Until the room started to warm up like butter in a microwave. I was getting more that toasty. I started taking off layers, and I tied up my hair. By the time I was cooling off again, class was over. I had to go out into the biting cold again...

But to my great surprise, it was snowing. I couldn't help smiling like a loon at the swirling white stuff. I love snow with an incredible passion.

So for the rest of my time at the school, spent getting my train pass and then walking to the train, I was smiling like a crazy person. No one talked to me, so maybe it was a good defense against weirdos.

The next day went much smoother, and I was even more tired from not falling into a fitful sleep the night before. Though I did have a weird dream about being a P.I. for the ninja turtles. Donatello lost his shell, and since the shells are "one of a kind" I was naturally hired to find the shell. I don't know if I did...

The best part of my Wednesday was my Psych class. Human Sexuality. My teacher is great. Basically the whole class was her just rambling on about how she was going to teach the class. Then she would pause dramatically and say things like, "VAGINA!" and then wait, "Is everyone alright? I don't want to frighten you with my language!"

Yesterday went even smoother, and I managed to learn something. Something being a new way to do character sketches for writing. (Since obviously I love to write.)

Just for you guys, I will give an example of how to do this exercise.

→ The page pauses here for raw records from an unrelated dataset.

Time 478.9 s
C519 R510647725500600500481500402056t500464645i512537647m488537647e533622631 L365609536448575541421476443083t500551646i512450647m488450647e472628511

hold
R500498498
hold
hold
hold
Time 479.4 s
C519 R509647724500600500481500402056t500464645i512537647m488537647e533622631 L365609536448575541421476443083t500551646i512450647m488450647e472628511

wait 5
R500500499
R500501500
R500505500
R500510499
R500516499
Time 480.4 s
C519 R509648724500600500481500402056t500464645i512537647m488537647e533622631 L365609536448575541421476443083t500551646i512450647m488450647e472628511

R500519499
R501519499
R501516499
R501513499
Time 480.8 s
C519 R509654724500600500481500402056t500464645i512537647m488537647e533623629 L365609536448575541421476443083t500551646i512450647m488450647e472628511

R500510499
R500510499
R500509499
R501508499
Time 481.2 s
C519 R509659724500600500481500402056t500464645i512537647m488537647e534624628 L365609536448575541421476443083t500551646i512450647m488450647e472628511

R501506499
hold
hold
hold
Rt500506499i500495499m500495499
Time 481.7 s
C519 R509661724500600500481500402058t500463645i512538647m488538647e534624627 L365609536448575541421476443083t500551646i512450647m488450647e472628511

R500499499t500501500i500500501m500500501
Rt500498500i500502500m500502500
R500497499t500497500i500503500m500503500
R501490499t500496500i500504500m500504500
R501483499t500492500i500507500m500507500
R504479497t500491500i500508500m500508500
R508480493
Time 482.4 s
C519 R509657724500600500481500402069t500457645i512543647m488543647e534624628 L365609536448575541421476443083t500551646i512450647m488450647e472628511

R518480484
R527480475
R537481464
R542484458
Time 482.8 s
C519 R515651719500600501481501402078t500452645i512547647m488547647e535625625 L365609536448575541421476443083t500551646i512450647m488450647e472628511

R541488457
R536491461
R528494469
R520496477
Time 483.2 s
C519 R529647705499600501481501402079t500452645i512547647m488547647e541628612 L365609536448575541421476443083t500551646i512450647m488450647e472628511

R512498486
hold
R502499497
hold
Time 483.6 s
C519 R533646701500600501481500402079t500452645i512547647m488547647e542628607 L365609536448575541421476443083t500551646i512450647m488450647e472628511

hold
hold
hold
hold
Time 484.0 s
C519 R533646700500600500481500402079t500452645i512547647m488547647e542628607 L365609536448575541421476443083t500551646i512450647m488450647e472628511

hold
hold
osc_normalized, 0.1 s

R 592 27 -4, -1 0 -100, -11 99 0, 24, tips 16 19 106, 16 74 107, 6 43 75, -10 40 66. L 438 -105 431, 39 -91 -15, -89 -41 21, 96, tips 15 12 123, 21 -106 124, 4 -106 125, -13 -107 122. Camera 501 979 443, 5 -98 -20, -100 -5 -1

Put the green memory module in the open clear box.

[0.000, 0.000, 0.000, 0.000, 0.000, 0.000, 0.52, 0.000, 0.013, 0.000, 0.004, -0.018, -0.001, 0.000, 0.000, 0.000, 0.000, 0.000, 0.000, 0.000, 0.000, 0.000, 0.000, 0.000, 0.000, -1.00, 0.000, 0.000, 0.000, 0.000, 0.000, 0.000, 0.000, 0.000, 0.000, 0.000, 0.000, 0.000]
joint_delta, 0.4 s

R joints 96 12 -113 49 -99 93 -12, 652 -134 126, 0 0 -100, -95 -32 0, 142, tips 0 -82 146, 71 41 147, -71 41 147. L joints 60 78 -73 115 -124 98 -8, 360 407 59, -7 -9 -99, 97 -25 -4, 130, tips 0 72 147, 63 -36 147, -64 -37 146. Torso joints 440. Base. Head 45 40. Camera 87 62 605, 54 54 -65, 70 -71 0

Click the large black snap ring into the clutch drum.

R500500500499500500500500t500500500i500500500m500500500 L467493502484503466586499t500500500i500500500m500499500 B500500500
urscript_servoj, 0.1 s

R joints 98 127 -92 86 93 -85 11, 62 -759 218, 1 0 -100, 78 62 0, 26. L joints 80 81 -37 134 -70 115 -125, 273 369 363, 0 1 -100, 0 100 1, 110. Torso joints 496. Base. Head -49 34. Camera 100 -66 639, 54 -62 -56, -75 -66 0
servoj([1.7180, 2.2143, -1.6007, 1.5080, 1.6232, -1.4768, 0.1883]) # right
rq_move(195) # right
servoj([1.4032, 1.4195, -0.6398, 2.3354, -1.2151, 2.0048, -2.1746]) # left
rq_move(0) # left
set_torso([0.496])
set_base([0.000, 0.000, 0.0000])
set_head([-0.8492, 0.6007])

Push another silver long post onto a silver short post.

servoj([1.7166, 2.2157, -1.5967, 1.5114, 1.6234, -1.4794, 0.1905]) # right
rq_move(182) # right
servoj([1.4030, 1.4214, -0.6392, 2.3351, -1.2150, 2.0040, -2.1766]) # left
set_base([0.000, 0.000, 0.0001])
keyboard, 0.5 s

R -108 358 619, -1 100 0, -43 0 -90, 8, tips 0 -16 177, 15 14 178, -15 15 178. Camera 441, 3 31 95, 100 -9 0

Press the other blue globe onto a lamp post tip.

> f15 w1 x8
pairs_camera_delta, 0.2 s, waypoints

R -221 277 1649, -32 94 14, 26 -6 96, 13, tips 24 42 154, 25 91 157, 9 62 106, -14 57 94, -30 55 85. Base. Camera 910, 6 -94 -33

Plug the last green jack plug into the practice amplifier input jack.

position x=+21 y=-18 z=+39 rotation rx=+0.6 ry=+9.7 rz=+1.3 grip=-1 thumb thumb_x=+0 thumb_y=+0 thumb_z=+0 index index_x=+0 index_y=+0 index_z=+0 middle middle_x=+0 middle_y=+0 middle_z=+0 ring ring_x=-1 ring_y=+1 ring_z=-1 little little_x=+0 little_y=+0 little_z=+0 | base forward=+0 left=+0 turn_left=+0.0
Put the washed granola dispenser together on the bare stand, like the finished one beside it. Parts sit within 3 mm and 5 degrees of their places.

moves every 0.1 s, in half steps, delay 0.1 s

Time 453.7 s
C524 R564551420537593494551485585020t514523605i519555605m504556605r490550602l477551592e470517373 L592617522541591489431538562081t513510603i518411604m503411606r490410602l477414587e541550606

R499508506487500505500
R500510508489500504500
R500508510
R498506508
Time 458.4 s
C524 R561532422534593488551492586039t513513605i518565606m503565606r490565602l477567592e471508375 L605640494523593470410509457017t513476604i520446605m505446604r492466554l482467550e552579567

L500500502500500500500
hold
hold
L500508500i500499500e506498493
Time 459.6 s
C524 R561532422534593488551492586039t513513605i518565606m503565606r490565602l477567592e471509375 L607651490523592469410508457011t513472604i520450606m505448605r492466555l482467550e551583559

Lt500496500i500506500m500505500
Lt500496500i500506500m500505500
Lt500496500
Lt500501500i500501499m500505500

Character                               Wants                                  Actions
Gardener                               Award winning                     Creates own
Short                                            garden                               natural fertilizer
Easily sunburnt                     Own plant shop                    Uses natural and
Hates Cacti                           Find a husband                          artificial light
Loves Corgis                         A jacuzzi                             Steals special seeds


See you just start with the Character part.

Then make what your character might want. Like And award winning garden.

Then, once you pick what you want your story to be about, (the want) you decide what actions the character might or does take to make that want fulfilled. There was some other gobbligook about stuff like flat and round characters. But I thought that stuff was more fun, and definitely should help me with creating characters quickly.

Especially since I have to actually write some serious papers for the class.